The junction of these two inner lamellae inter se separates the infra- from the supra-branchial chamber, and is the cause in part of the posterior indirect union of the mantle-folds (see also Preparation 26). The outer lamella of the outer gill is fused in its whole extent to the mantle, and it assists where the ctenidial axis becomes free posteriorly in dividing the supra- and infra-branchial chambers, and in causing the indirect union of the mantle-folds.

The internal surface of the mantle is covered with ciliated epithelium, and the plasma-cells (p. 115) of its connective tissue contain glycogen. In many forms its ventral edges coalesce or 'concresce' leaving an aperture for the foot; or the process may be carried even further when that organ is aborted, e. g. in Asper-gillum, and then the only entrance to the mantle cavity is through the inhalent siphon.
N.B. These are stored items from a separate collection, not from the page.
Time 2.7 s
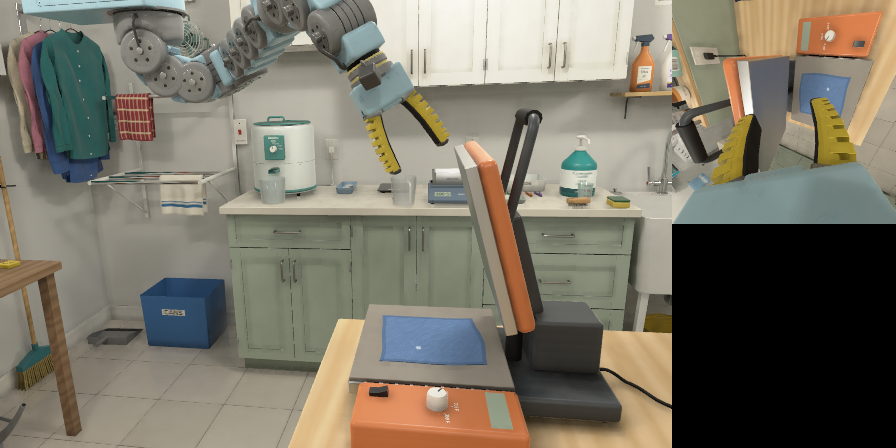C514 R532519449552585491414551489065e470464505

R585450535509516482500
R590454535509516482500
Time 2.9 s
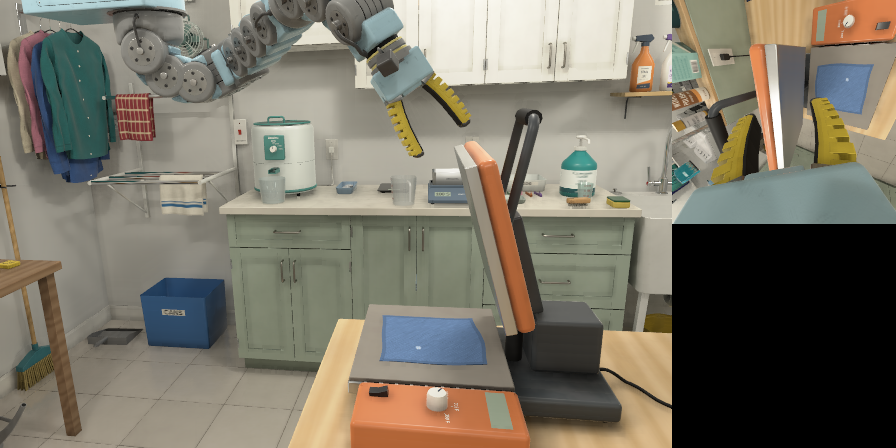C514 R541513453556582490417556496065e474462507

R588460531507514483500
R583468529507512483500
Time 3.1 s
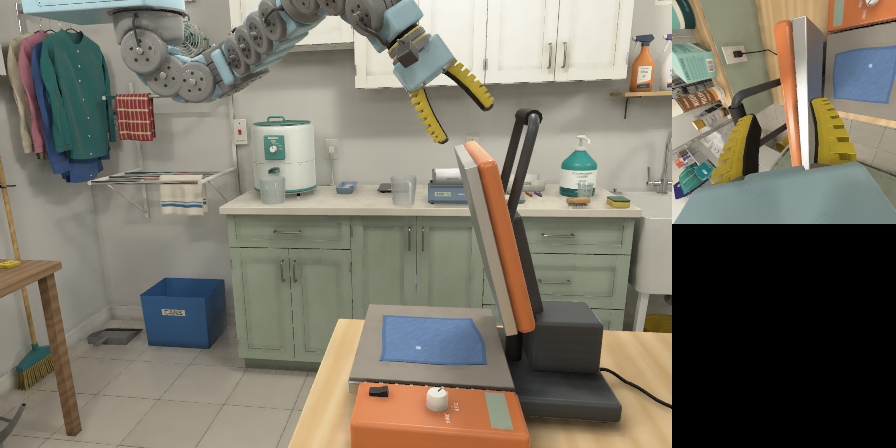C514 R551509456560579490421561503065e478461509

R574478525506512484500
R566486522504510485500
When an Anodonta is removed from its shell, there is seen (best in a fresh specimen) a reddish streak running from near the anterior to near the posterior adductor. This streak is the red-brown organ of Keber, the pericardial gland of Grobben. According to the latter, it consists of a series of caeca communicating with the pericardial cavity and lined by a continuation of its epithelium. The homologous structure in Cephalopoda forms an appendix to the branchial heart, is similarly formed, and a portion of its epithelium, that in the peripheral caeca, is excretory in structure.
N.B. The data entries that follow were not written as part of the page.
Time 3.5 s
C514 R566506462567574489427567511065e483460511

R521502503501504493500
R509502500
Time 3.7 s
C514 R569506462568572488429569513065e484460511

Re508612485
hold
The foot is in some Lamellibranchiata aborted, e. g. Oysters. In others it is very small, and its shape varies much within the limits of the class. The ventral edge has, according to Griesbach, in the Anodonta three pores of fair size, one placed anteriorly, two somewhat posteriorly. He states that water finds its way through them to the vascular lacunae, a fact disputed by other authorities. Similar pores exist in other Lamellibranchiata and Mollusca (?). Water has been supposed to find its way into the blood-system in one of three ways - through the nephridium into the pericardium, through special pori aquiferi, and through intercellular passages between the ectoderm cells or epidermis. But the great distension of the foot in Anodonta, when protruded from the shell for the purposes of locomotion, is due apparently to the action of a circular muscle surrounding the vein which conveys the blood from the foot on each side of the body to the median infra-cardiac sinus. By this means the return of the blood is prevented whilst the heart at the same time continues to drive blood into the foot.
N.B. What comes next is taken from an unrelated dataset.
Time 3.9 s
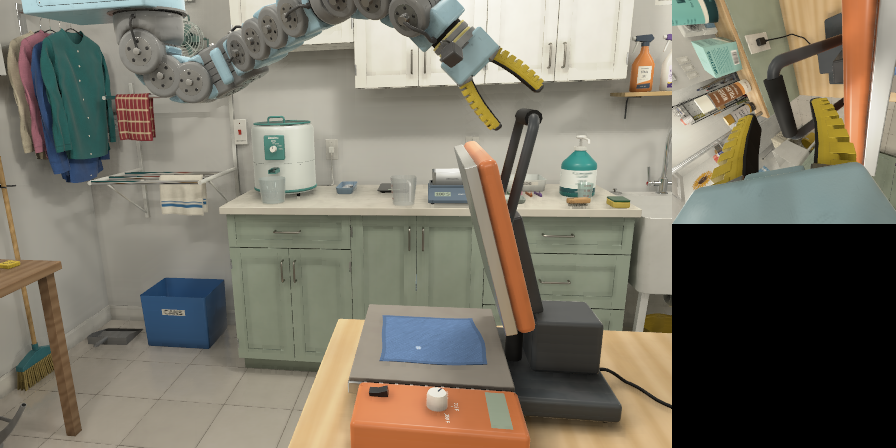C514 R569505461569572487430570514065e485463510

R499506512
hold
Certain regions of the mantle appear to act as blood-reservoirs from which a store of blood may be drawn under these circumstances (Fleischmann). It may be added that in Solen (Ceratisolen) legumen, where me of the blood-corpuscles are tinged with haemoglobin, these corpuscles do not escape from the blood even when the animal is greatly irritated and consequently strongly contracted. Any direct passage of water from without into the blood, or escape of blood, must consequently be regarded as an extremely doubtful occurrence. In some specimens of An-odonta there exists a small pit on the posterior margin of the foot. This, according to Carriere, is a remnant of the byssus gland, which is so well developed in Dreissena among fresh-water Bivalves. The young Anodonta (= Glochidium) has a byssus filament, but the gland which secretes it disappears, and the true byssus gland appears later. The filament referred to is adhesive, and clings to anything which it touches.